Paul Cézanne, Still Life with Apples, oil on canvas, 1895-98. Museum of Modern Art, New York
Catagorizing the style of Paul Cézanne's (Say-zahn) artwork is problematic. As a young man he left his home in Provence in the south of France in order to join with the avant-garde in Paris. He was successful, too. He fell in with the circle of young painters that surrounded Manet, he had been a childhood friend of the novelist, Emile Zola, who championed Manet, and he even showed at the 1st Impressionist exhibition, held at Nadar's studio in 1874.
However, Cézanne didn't quite fit in with the group. Whereas many other painters of this circle were concerned primarily with the effects of light and reflected color ("To hell with form!" might have been their cry), Cézanne remained deeply committed to form. Feeling out of place in Paris, he left after a relatively short period and returned to his home in Aix-en-Provence. He would remain in his native Provence for most of the rest of his life. He worked in the semi-isolation afforded by the country, but was never really out of touch with the breakthroughs of the avant-garde.

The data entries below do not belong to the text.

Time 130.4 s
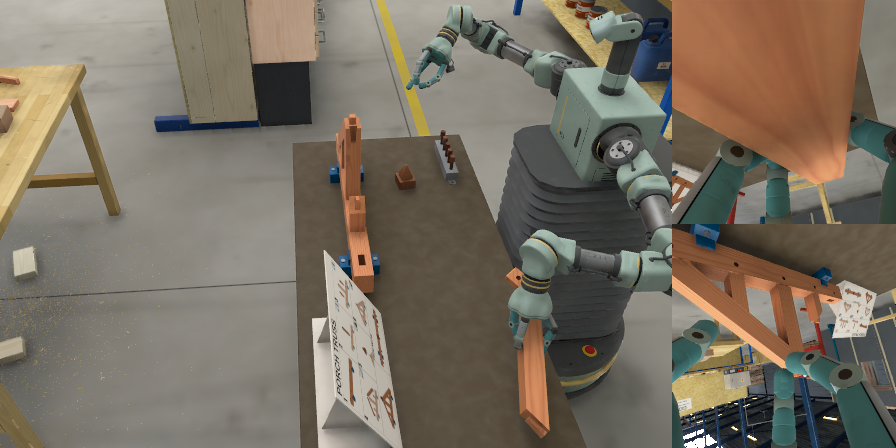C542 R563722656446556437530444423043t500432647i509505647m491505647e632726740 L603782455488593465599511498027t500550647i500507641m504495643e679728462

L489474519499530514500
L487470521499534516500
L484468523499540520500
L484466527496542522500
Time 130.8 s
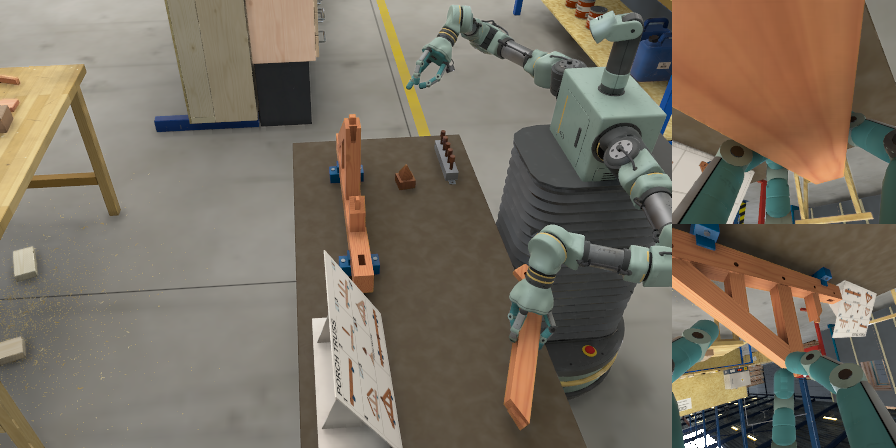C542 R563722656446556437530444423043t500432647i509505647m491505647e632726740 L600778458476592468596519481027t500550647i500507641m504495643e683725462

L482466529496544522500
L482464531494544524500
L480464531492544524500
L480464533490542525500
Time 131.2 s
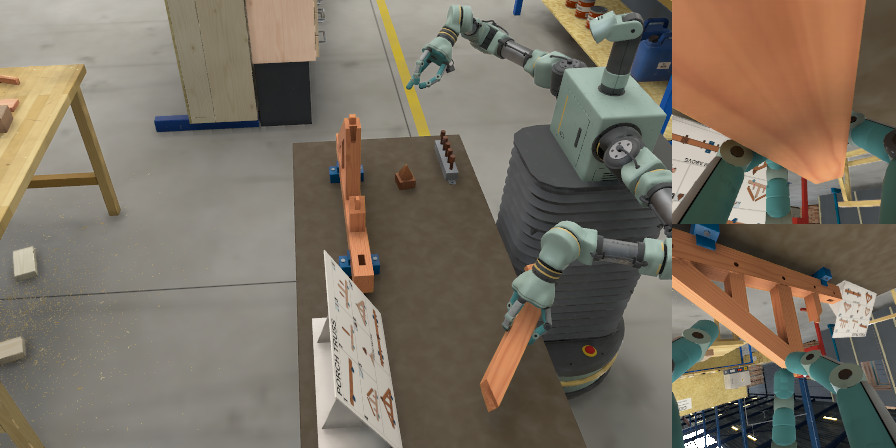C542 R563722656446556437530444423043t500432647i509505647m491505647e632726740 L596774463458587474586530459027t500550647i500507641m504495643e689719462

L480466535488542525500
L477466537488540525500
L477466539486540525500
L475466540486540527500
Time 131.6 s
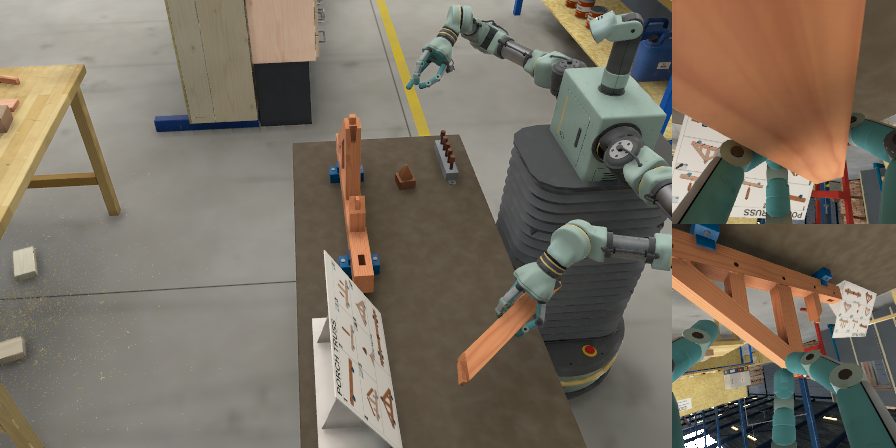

Like the Impressionists, he often worked outdoors directly before his subjects. But unlike the Impressionists, Cézanne used color, not as an end in itself, but rather like line, as a tool with which to construct form. Ironically, it is the Parisian avant-garde that would eventually seek him out. In the first years of the 20th century, just at the end of Cézanne's life, young artists would make a pilgrimage to Aix, to see the man who would change painting.
Paul Cézanne is often considered to be the most influential painter of the late 19th century. Pablo Picasso, who rarely praised anyone besides himself, readily admitted his great debt to the elder master. Similarly, Henri Matisse once called Cézanne, "...the father of us all." The Museum of Modern Art in New York has historically organized its collection so as to begin with an entire room devoted to Cézanne's painting. The Metropolitan Museum of Art also gives over an entire large room to him. Clearly, many artists and curators consider him enormously important. The problem is, when you actually stop and look carefully at his paintings, it is not at all clear that he actually knows how to draw!